Phrenic nerve injury in atrial fibrillation ablation using balloon catheters: Incidence, characteristics and clinical recovery course.

2020 
AIMS: Systematic data on phrenic nerve palsy (PNP) associated with contemporary balloon ablation techniques (cryoballoon, CBA, vs. laserballoon, LBA) is sparse. We aimed to investigate the incidence, characteristics and clinical recovery course in patients with PNP who underwent CBA or LBA. METHODS AND RESULTS: A total of 2433 consecutive patients who underwent balloon-based pulmonary vein isolation (CBA: n = 1720, LBA: n = 713) were retrospectively identified. PNP was classified into 1) transient (recovery before discharge) or 2) persistent (within 6 months, 6-12 months, more than 12 months) according to clinical recovery course. In general, PNP occurred significantly more often in CBA 71/1720 (4.2%) than LBA 11/713 (1.5%) (P = 0.003). The rate of transient PNP was significantly higher in CBA (3.0%, n = 45) than LBA (0.1%, n = 1, P = 0.004).

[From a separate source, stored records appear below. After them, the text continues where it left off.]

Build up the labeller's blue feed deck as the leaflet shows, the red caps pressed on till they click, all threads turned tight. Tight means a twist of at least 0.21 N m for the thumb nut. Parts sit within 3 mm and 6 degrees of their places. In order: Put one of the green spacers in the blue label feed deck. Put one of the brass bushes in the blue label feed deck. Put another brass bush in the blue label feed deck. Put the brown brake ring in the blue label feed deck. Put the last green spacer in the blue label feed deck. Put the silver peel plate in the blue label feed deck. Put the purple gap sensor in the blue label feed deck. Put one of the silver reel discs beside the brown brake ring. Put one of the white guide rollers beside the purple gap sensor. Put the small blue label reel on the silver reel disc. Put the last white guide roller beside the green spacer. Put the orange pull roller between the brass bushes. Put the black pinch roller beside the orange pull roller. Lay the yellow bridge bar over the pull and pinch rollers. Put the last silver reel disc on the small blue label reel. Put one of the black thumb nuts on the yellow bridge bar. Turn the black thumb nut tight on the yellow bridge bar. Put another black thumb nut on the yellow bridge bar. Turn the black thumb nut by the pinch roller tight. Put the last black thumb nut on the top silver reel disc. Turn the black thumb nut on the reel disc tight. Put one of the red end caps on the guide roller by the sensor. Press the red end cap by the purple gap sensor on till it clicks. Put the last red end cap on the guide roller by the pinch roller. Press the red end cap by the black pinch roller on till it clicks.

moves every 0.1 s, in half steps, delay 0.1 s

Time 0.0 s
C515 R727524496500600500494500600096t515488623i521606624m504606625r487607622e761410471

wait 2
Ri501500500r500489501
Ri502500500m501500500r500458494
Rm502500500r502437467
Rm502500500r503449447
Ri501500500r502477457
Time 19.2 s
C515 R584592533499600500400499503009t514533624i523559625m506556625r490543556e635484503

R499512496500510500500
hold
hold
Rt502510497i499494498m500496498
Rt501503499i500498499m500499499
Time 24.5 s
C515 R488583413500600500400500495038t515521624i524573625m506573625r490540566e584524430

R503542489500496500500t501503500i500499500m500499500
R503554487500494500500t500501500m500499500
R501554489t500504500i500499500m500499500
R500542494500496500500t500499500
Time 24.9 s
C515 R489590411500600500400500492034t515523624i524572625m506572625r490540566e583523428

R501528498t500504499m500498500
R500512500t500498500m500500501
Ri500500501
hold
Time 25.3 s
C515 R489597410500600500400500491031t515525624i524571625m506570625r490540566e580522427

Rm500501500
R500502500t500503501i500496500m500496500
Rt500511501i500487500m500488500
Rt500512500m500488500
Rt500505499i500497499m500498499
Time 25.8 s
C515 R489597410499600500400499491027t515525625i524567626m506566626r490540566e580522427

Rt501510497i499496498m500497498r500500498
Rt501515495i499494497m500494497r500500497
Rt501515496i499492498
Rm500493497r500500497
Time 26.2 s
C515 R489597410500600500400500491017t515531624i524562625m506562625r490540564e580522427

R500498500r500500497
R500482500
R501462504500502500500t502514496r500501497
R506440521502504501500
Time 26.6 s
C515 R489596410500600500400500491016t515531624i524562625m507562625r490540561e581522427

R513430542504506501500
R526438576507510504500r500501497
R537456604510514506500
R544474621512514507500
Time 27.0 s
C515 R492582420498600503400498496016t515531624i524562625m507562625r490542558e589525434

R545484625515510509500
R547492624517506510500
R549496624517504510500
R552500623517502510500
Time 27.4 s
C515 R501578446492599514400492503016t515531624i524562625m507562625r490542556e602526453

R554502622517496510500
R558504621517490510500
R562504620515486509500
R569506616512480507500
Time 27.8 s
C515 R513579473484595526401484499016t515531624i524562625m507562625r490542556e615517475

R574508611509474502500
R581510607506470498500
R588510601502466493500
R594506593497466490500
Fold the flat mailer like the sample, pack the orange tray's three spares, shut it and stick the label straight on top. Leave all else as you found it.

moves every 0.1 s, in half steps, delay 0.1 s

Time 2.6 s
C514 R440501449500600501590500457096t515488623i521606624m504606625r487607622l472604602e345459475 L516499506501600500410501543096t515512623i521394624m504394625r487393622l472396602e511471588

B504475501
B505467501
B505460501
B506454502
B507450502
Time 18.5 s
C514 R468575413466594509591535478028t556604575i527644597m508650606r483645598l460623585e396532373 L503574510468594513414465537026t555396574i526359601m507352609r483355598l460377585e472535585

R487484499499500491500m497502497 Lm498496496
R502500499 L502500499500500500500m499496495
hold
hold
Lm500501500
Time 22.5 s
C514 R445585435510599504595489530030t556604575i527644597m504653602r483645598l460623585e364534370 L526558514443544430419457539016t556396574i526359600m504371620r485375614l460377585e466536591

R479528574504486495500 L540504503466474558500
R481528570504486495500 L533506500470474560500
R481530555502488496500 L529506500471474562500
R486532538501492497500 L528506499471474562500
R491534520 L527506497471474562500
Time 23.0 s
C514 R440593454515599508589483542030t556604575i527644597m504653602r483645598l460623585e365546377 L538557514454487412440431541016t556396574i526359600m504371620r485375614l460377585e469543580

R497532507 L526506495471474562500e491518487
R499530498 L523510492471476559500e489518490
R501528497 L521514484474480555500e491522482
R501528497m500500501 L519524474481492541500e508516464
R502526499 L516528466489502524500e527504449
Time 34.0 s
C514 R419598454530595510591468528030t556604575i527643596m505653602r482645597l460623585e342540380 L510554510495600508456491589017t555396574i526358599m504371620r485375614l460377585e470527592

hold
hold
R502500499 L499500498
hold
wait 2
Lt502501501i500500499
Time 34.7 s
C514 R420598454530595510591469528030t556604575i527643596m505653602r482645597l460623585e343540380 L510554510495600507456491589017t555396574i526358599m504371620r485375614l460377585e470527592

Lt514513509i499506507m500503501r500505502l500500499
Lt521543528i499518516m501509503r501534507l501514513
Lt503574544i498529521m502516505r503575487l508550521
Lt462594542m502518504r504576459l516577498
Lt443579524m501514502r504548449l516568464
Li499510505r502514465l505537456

The rate of persistent PNP did not significantly differ between two groups (CBA: 1.2% vs. LBA: 1.4%, P = 0.89). The rate of persistent PNP which recovered within 6 months was similar (CBA: 17.4% vs. LBA 18.2%, P =1.000). However, the rates of persistent PNP which recovered 6-12 months (CBA: 2.9% vs. LBA 27.3%, P = 0.0171) and more than after 12 months (CBA: 7.3% vs. LBA 45.5%, P = 0.0034) were significantly higher in LBA. CONCLUSION: PNP occurred more often in CBA than LBA, however, the majority of PNP in CBA was transient whereas the majority of PNP in LBA was persistent. Either balloon technology is not superior in terms of long-term PNP. This article is protected by copyright. All rights reserved.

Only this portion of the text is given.